Market makers’ blockchain transactions level to a possible $3 million arbitrage alternative associated to the depegging of the FDUSD stablecoin.
The First Digital US dollar-pegged stablecoin (FDUSD) depegged on April 2, after Tron founder Justin Solar claimed that the stablecoin issuer was bancrupt.
Market marker Wintermute transferred over 75 million FDUSD tokens again to First Digital inside a day because the stablecoin depegged to $0.87.
Supply: Lookonchain
“Since $FDUSD depegged, #Wintermute has transferred 75M $FDUSD to First Digital Labs,” wrote blockchain intelligence platform Lookonchain, in an April 3 X submit, including:
“They seemingly purchased $FDUSD at a reduction throughout the depeg and redeemed it 1:1 by way of First Digital—making a stable revenue.”
Supply: Lookonchain
Wintermute with over 31 million FDUSD tokens from Binance proper after the depegging occurred. “Assuming they purchased $FDUSD close to the underside at $0.90, they might make over $3M when $FDUSD returned to the peg,” added Lookonchain.

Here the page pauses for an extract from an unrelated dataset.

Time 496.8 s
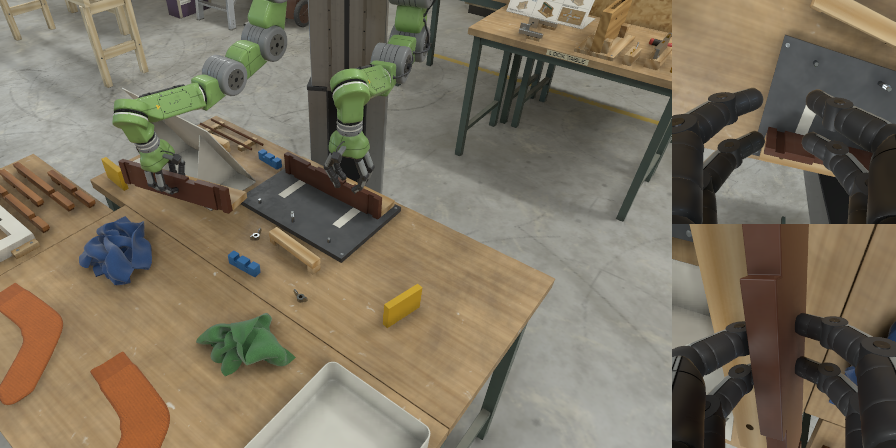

Associated: Bitcoin worth can hit $250K in 2025 if Fed shifts to QE: Arthur Hayes
The promoting patterns of market makers have been carefully watched since February’s $2.24 billion crypto liquidation occasion, which noticed large-scale promoting from a number of market contributors, together with market makers.

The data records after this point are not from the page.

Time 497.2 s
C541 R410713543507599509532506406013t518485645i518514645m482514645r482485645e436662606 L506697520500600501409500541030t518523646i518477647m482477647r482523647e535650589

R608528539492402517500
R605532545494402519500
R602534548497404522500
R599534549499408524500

Causes for the crypto market crash. Supply: Evgeny Gaevoy
Nevertheless, the crypto market crashes of 2025 have been “straight linked to TradFi occasions,” akin to DeepSeek and Trump’s tariffs, in keeping with Evgeny Gaevoy, the founding father of Wintermute.
Associated: 70% likelihood of crypto bottoming earlier than June amid commerce fears: Nansen
First Digital: “Our stablecoin stays totally backed and solvent”

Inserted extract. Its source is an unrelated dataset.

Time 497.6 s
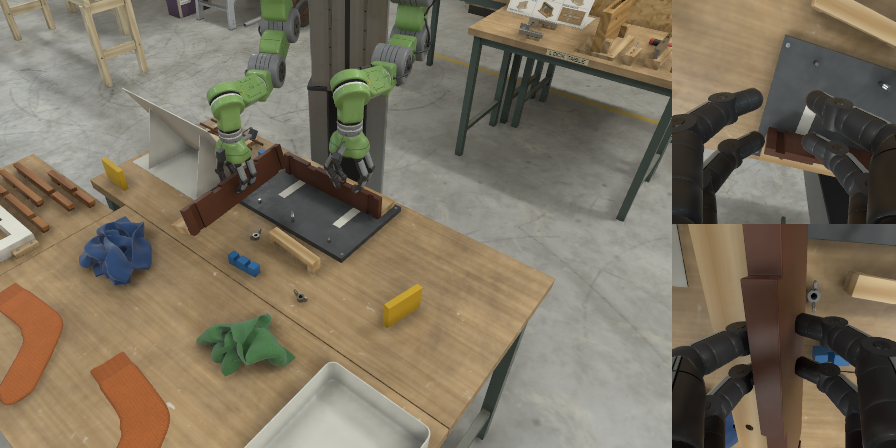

Regardless of the insolvency claims, First Digital assured customers they’re utterly solvent and stated that FDUSD continues to be totally backed and redeemable with the US greenback on a 1:1 foundation.
“First Digital stands agency: Justin Solar’s baseless accusations received’t distract from Techteryx’s personal failures— our stablecoin FDUSD stays totally backed and solvent,” wrote First Digital in an April 3 X submit.
Supply: First Digital
Nonetheless, some analytics instruments have beforehand highlighted potential weaknesses in FDUSD’s stability, which was rated as 4 or “constrained” in keeping with the S&P International Scores’ stablecoin stability evaluation, shared with Cointelegraph on March 19.
Supply: S&P International Scores
“Our stablecoin stability assessments vary from 2 (robust) to five (weak) by way of a stablecoin’s capability to take care of its peg to a fiat foreign money,” and “the standard of the property backing the stablecoin is a crucial driver of the ultimate evaluation,” an S&P International Scores spokesperson instructed Cointelegraph, including:
“Weaknesses in different areas, together with regulation and supervision, governance, transparency, liquidity and redeemability, and monitor document, contributed to these stablecoins with decrease assessments.”
First Digital stated it could take authorized motion in opposition to Solar’s false chapter allegations, which led to the stablecoin’s depegging.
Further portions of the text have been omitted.